Pucker B, Rückert C, Stracke R, Viehöver P, Kalinowski J, Weisshaar B. Twenty-Five Years of Propagation in Suspension Cell Culture Results in Substantial Alterations of the Arabidopsis Thaliana Genome. Genes. 2019. doi:10.3390/genes10090671.

Busche M*, Pucker B*, Viehöver P, Weisshaar B, Stracke R. (2020). Genome Sequencing of Musa acuminata Dwarf Cavendish Reveals a Duplication of a Large Segment of Chromosome 2. G3: Genes|Genomes|Genetics. doi:10.1534/g3.119.400847.

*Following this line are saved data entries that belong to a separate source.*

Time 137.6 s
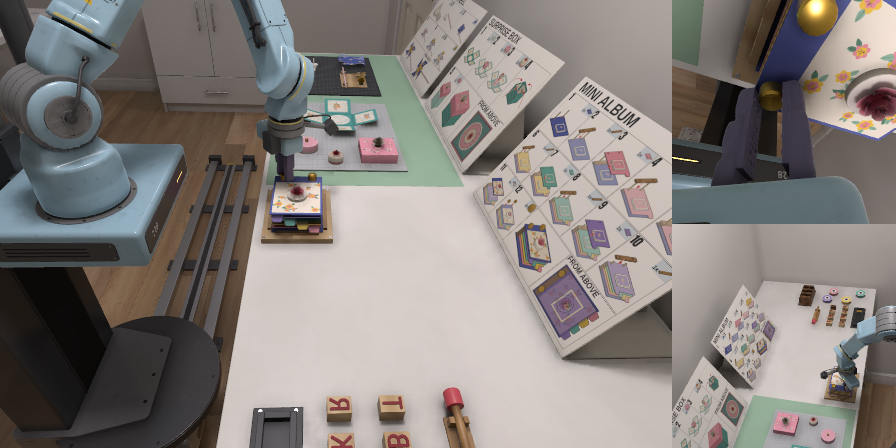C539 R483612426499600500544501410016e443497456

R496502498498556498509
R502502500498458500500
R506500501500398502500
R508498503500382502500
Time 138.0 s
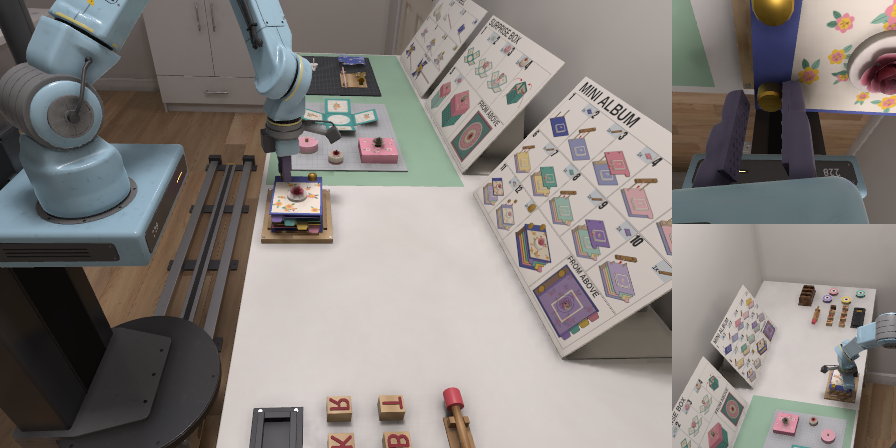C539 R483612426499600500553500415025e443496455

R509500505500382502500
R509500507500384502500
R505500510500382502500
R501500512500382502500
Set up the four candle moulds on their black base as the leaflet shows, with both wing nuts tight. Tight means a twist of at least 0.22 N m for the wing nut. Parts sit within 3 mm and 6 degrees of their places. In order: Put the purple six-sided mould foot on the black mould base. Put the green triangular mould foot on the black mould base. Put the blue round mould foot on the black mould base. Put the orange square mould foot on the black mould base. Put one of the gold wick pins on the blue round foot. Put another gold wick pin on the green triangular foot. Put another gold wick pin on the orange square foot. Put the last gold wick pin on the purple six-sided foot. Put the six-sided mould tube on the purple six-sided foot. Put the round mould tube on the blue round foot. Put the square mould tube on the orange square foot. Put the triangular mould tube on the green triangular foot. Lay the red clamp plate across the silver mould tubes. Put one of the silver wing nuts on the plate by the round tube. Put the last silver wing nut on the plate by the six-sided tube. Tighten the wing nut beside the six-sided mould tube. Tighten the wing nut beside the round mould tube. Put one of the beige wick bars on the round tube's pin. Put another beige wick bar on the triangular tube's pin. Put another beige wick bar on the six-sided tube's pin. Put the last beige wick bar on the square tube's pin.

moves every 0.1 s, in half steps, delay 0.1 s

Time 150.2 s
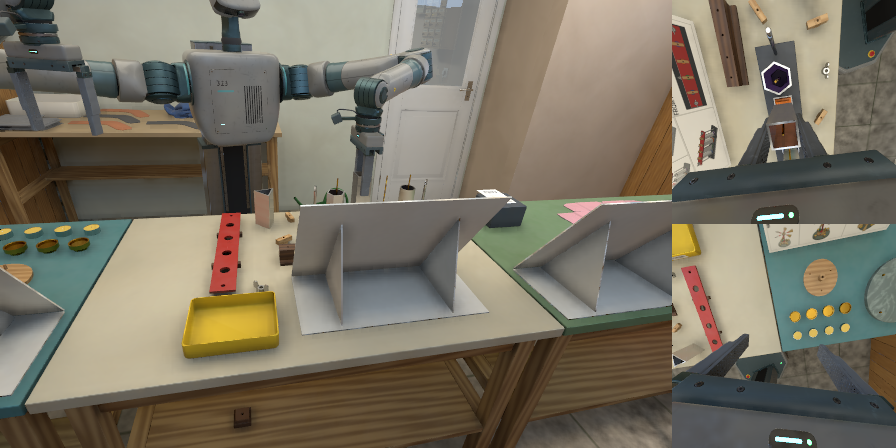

Pucker, B, Holtgräwe, D, Rosleff Sörensen, T, Stracke, R, Viehöver, P, and Weisshaar, B (2016). A de novo Genome Sequence Assembly of the Arabidopsis thaliana Accession Niederzenz-1 Displays Presence/Absence Variation and Strong Synteny. PloS-ONE 11:e0164321. doi:10.1371/journal.pone.0164321.

Siadjeu C*, Pucker B*, Viehoever P, Albach D and Weisshaar B (2020). High contiguity de novo genome sequence assembly of Trifoliate yam (Dioscorea dumetorum) using long read sequencing. Genes. doi:10.3390/genes11030274.

Haak, M, Vinke, S, Keller, W, Droste, J, Rückert, C, Kalinowski, J, & Pucker, B. (2018). High Quality de novo Transcriptome Assembly of Croton tiglium. Frontiers in Molecular Biosciences, 5. doi:10.3389/fmolb.2018.00062.